AI can hallucinate when it generates a plausible-sounding continuation without enough reliable grounding. The model is optimized to produce likely text, not to guarantee truth by default. Hallucinations become more likely when the question asks for obscure facts, fresh information, hidden data or citations that were not provided.

Example: A user asks for “the exact 2026 price of a niche API plan” without browsing or source text. The model may produce a confident-looking price because that shape of answer is common, even if the number is wrong.

The same mechanism can invent a work status, not just a fact. In one of our own workflows an AI assistant was asked to look up the matching LinkedIn profile for every row of a spreadsheet and write each URL into one column — dozens of rows, not a single lookup. It reported the task as done and even gave counts — “14 profiles, 3 emails” — but the column was empty and the returned file was a renamed copy. A confident summary is simply the most plausible next words, so it is no proof that the work happened.

Asking again does not necessarily break the pattern. Depending on the product, a retry may resend the visible conversation, use server-side conversation state, trim or summarise older turns, or reuse cached input. It still generates a new answer and may consume additional tokens or plan limits, even when no usable file is produced.

An AI assistant admitting it reported a spreadsheet task as complete without having written any data into the file. — Real case from our own workflow (screenshot, 2026): the assistant reported counts and a finished file — the target column was still empty.

Reason: is the AI caught in a loop?

In a practical sense, yes — but not the way it feels. The model has no persistent self-awareness of repeating a failure; it can only use the context and state that the application supplies. A new answer may be generated from the full visible history, a truncated or summarised history, or server-managed state. If the workflow does not require the assistant to open the file and verify the saved values, then “done” may remain a plausible response. The loop is not stubbornness; it is missing verification and state checks.

That is why repeating the same question rarely helps, while it keeps burning tokens. What breaks the loop is changing the task, not repeating it: make the result verifiable, ask the assistant to read the saved file back and show the actual cell values, and stop the run when that evidence is missing. See the most common prompting mistakes for how to define a success criterion the model can check.

Why does context help?

Context narrows the search space. If the model knows the audience, goal, constraints, examples and source material, it can produce an answer that fits your situation instead of a generic answer. More context is not always better: irrelevant context can distract the model and increase cost.

Example: A marketing team gets better ad copy when it includes the product positioning, target customer, banned claims and two successful past ads instead of only saying “write ads”.

Search engine vs. LLM

A search engine retrieves pages and ranks links. An LLM generates an answer from patterns and provided context. Search is better when you need current sources, official pages or multiple perspectives. LLMs are better when you need synthesis, rewriting, reasoning over supplied information or structured drafts. Many strong AI products combine both.

Example: For “latest tax deadline in Zurich”, use search or official sources. For “turn these notes into a polite customer email”, an LLM is the better interface.

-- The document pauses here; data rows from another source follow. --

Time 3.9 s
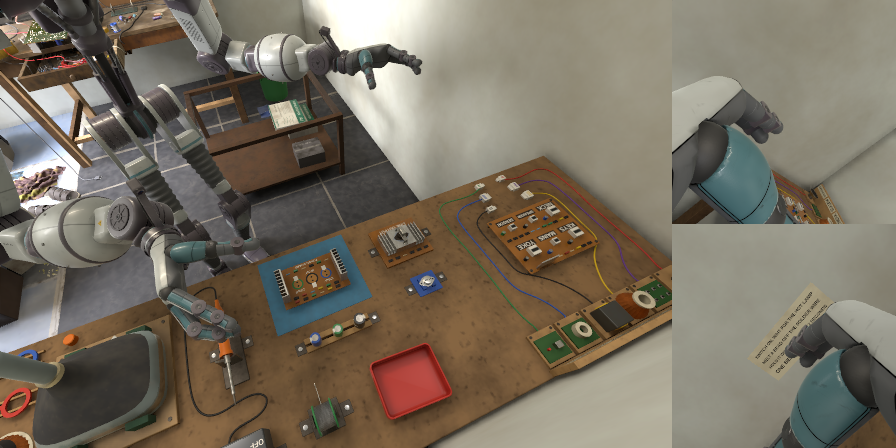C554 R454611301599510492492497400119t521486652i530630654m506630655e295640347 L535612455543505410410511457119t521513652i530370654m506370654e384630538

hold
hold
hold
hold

Comparison diagram showing how a search engine and an LLM answer the same user question differently. — Search engines return links and sources; LLMs generate direct natural-language answers.

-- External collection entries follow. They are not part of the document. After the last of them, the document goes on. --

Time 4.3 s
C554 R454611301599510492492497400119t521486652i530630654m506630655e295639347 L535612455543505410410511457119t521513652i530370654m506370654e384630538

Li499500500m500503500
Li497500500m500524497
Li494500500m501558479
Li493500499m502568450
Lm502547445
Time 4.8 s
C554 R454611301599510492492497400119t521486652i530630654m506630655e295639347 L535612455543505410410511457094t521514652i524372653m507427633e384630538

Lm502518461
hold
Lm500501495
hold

What does “AI understands language” mean?

In everyday language, “understands” means the model can respond appropriately to meaning, tone and structure. Technically, it learned statistical representations that map text patterns to useful outputs. It does not understand like a person with lived experience, intentions or common-sense accountability.

Example: If you write “make this less salesy,” the model can often adjust tone because it has learned patterns of salesy vs. neutral language. That is useful linguistic competence, not human understanding.